Estamos seguros por enquanto, mas não sabemos o que o futuro nos reserva. Quando finalmente tive acesso à internet, fiquei chocado ao ver fotos da minha amada cidade em chamas e meus concidadãos sob escombros. Nas notícias, eu li sobre o bombardeio do teatro de Mariupol, onde muitas famílias com crianças procuraram abrigo, e simplesmente não consigo encontrar as palavras para descrever como me senti com isso. Só posso questionar o porquê.

Não tivemos escolha a não ser deixar tantos entes queridos para trás. O pensamento de que eles e todos os outros ainda estão lá é difícil de suportar.

Meu coração dói de preocupação pela minha família. Tentei voltar para trazê-los, mas não consegui. Agora não tenho notícias deles.

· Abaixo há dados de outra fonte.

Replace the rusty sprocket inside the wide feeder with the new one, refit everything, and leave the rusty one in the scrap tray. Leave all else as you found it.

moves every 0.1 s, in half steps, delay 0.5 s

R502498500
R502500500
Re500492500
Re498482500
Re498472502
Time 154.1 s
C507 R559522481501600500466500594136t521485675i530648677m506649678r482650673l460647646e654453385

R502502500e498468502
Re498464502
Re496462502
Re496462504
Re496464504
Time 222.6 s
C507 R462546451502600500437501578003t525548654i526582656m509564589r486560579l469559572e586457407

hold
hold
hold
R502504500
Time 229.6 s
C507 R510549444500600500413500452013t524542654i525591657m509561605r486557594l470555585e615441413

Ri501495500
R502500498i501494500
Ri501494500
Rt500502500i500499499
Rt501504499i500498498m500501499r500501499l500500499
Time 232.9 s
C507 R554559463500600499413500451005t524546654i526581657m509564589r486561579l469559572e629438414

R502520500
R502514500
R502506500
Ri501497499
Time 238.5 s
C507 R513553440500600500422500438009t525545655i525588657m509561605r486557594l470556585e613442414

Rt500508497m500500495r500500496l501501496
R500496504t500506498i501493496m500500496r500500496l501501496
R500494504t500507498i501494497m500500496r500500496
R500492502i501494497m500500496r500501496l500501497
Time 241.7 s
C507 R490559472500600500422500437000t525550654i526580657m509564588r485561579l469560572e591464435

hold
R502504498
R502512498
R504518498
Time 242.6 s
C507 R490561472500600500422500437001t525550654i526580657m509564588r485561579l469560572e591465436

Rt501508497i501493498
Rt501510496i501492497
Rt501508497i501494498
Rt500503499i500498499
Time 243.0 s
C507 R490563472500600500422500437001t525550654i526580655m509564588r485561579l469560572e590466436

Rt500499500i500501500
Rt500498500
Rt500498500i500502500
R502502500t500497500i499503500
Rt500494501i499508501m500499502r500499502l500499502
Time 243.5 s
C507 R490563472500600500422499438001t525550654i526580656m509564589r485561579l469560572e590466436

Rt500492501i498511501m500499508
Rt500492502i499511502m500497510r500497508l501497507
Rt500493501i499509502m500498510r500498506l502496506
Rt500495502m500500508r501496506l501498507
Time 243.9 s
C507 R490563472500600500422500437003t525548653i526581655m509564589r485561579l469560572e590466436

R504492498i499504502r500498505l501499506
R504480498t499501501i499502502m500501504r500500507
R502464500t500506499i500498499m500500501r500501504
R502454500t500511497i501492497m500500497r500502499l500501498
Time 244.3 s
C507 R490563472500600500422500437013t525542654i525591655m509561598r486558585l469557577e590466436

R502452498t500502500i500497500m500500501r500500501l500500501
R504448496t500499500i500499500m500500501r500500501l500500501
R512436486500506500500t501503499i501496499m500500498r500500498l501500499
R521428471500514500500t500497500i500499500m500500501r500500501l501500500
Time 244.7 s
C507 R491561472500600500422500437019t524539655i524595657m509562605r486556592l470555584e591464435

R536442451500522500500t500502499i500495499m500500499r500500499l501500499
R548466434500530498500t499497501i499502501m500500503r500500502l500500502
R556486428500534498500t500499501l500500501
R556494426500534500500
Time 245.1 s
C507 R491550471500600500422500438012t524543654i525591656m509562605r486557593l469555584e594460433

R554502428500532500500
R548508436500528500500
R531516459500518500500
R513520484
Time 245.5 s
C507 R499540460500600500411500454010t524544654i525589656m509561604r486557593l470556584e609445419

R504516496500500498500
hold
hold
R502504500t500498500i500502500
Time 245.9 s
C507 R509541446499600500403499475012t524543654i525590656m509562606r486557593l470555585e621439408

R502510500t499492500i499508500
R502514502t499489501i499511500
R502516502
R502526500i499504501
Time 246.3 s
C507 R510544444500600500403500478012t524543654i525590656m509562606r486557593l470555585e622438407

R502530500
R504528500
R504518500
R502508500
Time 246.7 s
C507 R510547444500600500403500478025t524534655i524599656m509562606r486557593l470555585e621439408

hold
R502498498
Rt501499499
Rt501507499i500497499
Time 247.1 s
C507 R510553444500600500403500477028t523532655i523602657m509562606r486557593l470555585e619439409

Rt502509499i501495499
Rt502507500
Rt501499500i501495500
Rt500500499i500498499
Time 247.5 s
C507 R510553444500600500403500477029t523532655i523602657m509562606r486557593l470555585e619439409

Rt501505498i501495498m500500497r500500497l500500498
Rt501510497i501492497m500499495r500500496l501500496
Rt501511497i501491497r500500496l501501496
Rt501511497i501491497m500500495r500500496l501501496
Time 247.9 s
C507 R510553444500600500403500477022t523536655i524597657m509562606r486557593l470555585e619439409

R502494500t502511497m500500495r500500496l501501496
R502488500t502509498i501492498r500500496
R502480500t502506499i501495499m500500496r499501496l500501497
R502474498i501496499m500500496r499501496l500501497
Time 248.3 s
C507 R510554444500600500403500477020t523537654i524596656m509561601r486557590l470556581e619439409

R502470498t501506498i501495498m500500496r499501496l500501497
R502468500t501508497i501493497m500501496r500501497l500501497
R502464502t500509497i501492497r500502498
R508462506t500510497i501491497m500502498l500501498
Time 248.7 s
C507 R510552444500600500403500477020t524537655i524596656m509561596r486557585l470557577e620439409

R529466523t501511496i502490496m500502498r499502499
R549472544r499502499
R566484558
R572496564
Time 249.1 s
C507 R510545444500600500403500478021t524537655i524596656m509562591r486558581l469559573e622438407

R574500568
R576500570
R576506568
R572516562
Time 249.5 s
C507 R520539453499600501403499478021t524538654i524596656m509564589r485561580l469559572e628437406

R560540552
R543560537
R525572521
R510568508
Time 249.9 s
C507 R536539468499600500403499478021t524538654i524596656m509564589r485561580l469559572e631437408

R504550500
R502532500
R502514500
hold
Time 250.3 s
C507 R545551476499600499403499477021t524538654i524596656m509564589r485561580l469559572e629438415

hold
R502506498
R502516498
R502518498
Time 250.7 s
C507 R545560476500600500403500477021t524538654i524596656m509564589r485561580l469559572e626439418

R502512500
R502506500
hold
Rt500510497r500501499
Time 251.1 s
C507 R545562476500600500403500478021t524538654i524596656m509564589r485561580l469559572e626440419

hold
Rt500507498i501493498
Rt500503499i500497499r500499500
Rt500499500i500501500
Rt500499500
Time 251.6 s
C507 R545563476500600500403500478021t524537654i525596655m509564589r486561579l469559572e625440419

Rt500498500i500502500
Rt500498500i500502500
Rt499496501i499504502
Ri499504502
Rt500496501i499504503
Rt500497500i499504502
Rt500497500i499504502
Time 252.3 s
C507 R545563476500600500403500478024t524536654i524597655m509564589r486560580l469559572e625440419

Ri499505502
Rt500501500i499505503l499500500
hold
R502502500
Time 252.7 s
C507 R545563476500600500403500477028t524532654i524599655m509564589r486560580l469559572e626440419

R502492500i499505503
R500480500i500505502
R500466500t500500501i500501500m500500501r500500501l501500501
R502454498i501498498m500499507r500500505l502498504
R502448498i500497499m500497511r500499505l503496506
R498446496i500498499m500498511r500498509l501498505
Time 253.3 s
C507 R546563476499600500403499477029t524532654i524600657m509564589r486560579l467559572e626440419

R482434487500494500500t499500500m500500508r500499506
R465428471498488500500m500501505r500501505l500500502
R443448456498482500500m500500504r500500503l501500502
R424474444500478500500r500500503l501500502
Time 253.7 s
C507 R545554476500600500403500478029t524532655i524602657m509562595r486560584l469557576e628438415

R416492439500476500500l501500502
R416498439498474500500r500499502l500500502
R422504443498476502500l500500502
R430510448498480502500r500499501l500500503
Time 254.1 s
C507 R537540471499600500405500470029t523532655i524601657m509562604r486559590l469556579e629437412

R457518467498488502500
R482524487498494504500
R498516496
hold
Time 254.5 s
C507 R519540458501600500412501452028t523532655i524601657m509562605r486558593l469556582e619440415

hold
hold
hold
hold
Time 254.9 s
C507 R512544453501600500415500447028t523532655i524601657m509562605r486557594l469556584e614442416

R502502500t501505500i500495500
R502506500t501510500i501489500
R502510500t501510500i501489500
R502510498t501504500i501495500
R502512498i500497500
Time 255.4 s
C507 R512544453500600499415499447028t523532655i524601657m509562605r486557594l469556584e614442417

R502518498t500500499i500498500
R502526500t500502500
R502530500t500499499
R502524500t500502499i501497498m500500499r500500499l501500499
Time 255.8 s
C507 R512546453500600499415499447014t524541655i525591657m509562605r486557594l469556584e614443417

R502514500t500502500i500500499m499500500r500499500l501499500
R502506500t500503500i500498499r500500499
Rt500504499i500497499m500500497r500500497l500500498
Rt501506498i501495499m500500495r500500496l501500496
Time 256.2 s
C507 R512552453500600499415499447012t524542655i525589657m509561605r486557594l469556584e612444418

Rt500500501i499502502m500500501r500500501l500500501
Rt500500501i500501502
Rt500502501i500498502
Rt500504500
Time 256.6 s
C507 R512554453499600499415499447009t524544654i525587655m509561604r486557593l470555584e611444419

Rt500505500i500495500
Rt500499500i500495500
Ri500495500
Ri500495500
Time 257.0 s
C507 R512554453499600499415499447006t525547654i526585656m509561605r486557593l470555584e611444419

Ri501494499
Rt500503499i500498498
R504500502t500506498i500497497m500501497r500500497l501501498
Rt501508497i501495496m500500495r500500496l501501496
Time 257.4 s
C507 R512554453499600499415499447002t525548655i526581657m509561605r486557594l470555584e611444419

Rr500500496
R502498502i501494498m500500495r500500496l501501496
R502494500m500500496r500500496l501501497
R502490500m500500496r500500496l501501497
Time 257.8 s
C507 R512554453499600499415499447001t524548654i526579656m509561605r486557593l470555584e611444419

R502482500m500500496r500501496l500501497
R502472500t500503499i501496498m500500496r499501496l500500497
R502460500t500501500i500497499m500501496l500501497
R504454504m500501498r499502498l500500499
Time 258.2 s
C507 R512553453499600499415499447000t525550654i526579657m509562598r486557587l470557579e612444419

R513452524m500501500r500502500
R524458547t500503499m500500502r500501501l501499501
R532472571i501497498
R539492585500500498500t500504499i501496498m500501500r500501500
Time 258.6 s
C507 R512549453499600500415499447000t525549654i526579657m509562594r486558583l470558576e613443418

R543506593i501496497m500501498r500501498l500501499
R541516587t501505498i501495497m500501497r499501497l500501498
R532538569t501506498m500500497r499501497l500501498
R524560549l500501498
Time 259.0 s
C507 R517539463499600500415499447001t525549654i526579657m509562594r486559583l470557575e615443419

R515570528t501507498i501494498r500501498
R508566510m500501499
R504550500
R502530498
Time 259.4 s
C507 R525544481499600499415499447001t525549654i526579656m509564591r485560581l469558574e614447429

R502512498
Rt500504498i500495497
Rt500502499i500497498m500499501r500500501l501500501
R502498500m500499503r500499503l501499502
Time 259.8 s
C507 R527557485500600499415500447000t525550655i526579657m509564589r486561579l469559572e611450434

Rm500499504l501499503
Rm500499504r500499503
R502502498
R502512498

As pessoas que estão juntas terão uma chance melhor de sobreviver, mas há muitos que estão por conta própria. Aqueles que são idosos e frágeis não podem andar quilômetros para encontrar água e comida. Como eles vão conseguir?

Não consigo parar de pensar em uma senhora idosa que conhecemos na rua há algumas semanas. Ela não estava andando bem e seus óculos estavam quebrados, então ela também não conseguia enxergar muito. A senhora pegou um pequeno celular e perguntou se poderíamos carregá-lo. Tentei fazer isso com a bateria do meu carro, mas não consegui. Eu disse a ela que a rede telefônica estava desligada e que ela não seria capaz de ligar para ninguém, mesmo que tivesse bateria [no celular].

‘Eu sei que não poderei ligar para ninguém’, disse ela. ‘Mas talvez um dia alguém queira me ligar’. Percebi que ela estava sozinha e que todas as suas esperanças estavam depositadas no celular. Talvez alguém esteja tentando ligar para ela. Talvez minha família esteja tentando me ligar. Não sabemos.

Faz pouco mais de um mês desde que esse pesadelo começou, e a situação piora a cada dia. As pessoas em Mariupol morrem todos os dias por causa de tiros, bombardeios e devido à falta de todas as necessidades básicas, como comida, água e acesso a cuidados de saúde. Civis inocentes lutam entre condições insuportáveis e dificuldades todos os dias, a cada hora e minuto. Apenas uma pequena parte deles conseguiu escapar, mas um grande número ainda está lá, escondido em edifícios destruídos ou em porões de casas arruinadas sem qualquer tipo de apoio de fora.

Por que tudo isso ainda acontece com pessoas inocentes? Até que ponto a humanidade deixará esse desastre continuar?”

* Por razões de segurança, ele está usando apenas seu primeiro nome.